Sans attendre, nous avons pris en avril une initiative pour le lait, qui devrait se traduire pour les producteurs, dès ce mois-ci et pour les trois mois qui viennent, par une revalorisation du prix du lait. La négociation avec la grande distribution et les transformateurs, qui fut dure, a débouché sur un accord qui devrait entrer en application ce mois-ci.
Vous avez parlé de la PAC. Il faut bien sûr rééquilibrer une partie des aides. Le problème de l'élevage, c'est que la rentabilité du capital investi et la productivité du travail sont plus faibles que dans d'autres productions. Si l'on ne compense pas cette faiblesse, on risque de voir l'élevage disparaître. C'est ce qui se passe aujourd'hui. Nous livrerons donc une bataille à l'échelle européenne pour l'augmentation du taux de couplage, la redistribution des aides et la majoration de la prime sur les 50 premiers hectares.
Votre dernier point porte sur les normes, un sujet qui tient à coeur au président. Notez tout de même que la directive nitrates et le contentieux européen ne datent pas d'aujourd'hui, et que je suis amené à traiter d'une affaire engagée il y a quelques années. Delphine Batho et moi-même avons fait des propositions pour améliorer les propositions déjà formulées par la France, dans le cadre du contentieux, pour se conformer à la directive.

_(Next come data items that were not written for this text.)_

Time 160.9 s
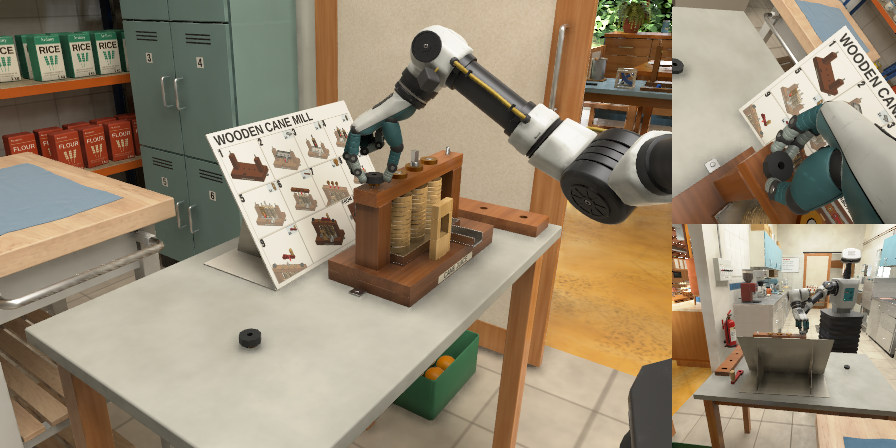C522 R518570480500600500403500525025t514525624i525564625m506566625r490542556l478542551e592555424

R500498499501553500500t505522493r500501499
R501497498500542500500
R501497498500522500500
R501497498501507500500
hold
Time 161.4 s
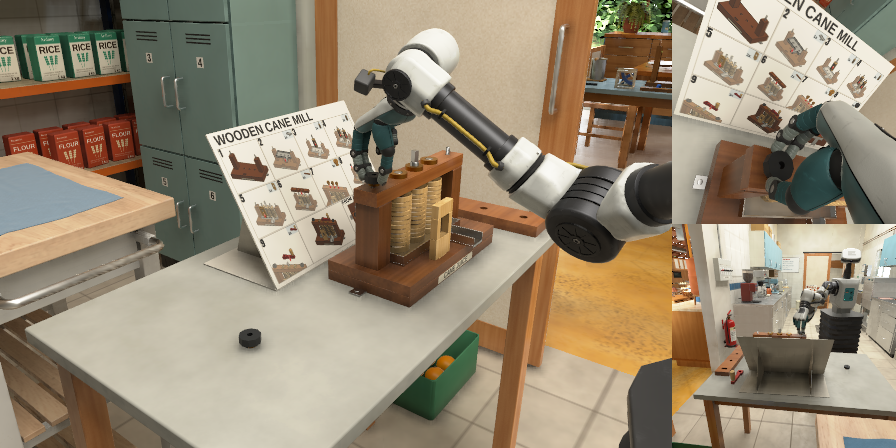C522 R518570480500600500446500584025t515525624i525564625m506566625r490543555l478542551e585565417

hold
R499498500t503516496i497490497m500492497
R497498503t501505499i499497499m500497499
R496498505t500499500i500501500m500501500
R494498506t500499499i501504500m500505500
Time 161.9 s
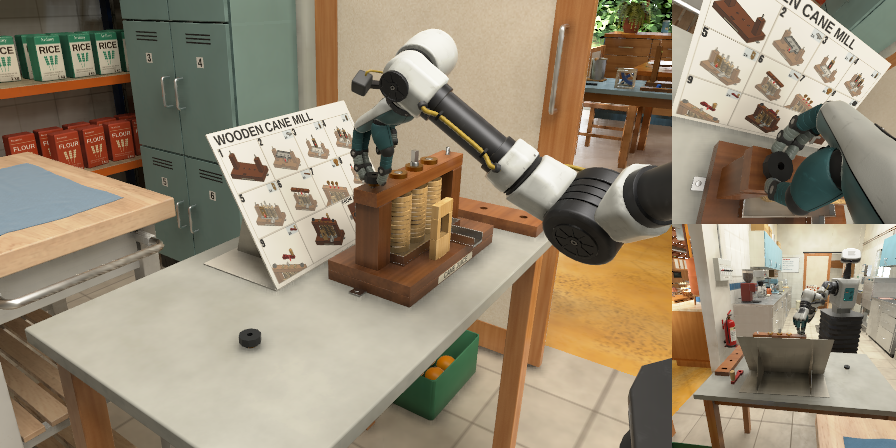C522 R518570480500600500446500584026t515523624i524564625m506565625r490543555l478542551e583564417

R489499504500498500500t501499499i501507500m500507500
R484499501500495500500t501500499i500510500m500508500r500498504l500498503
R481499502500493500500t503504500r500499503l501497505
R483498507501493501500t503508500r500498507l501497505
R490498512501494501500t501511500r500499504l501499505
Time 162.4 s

Mais c'est tout un processus qu'il faut mettre en oeuvre : nous ne pourrons pas traiter de la question environnementale en alignant les normes les unes derrière les autres sur tous les sujets, quels qu'ils soient. Nous devons aborder le sujet de manière globale - je dis toujours " systémique " - pour assurer les combinaisons et les cohérences au niveau de la production agricole. C'est tout le débat sur la loi écologie.
Il y a bien sûr des progrès à faire, surtout en matière de simplification. Je pense en particulier aux établissements classés, un débat que j'ai engagé et que j'espère voir aboutir rapidement.
M. le président. Je vous remercie tout particulièrement, monsieur le ministre.
La parole est à M. Philippe Gosselin.
M. Philippe Gosselin. Je vous remercie de cette réponse, monsieur le ministre. Nous verrons le contenu du texte visant à modifier la LME ; je suis très ouvert sur le sujet car je considère que la loi, pour une part, a été contournée. J'attends aussi le choc de simplification.
Pour conclure sur la Manche, je voudrais insister pour qu'un certain nombre de dossiers engagés en 2012 aboutissent. Je pense à un dégrèvement fiscal dont vous avez évidemment connaissance. Je pense aussi à la reconnaissance du caractère de calamité agricole de l'humidité automnale. Enfin, la solidarité s'est manifestée durant la période de neige hivernale, après le déclenchement exceptionnel de l'alerte rouge. Il conviendrait de classer le département en zone de catastrophe naturelle. Je serai très attentif aux réponses qui pourront être apportées. Elles sont attendues, au-delà des agriculteurs, par les acteurs économiques de la Manche.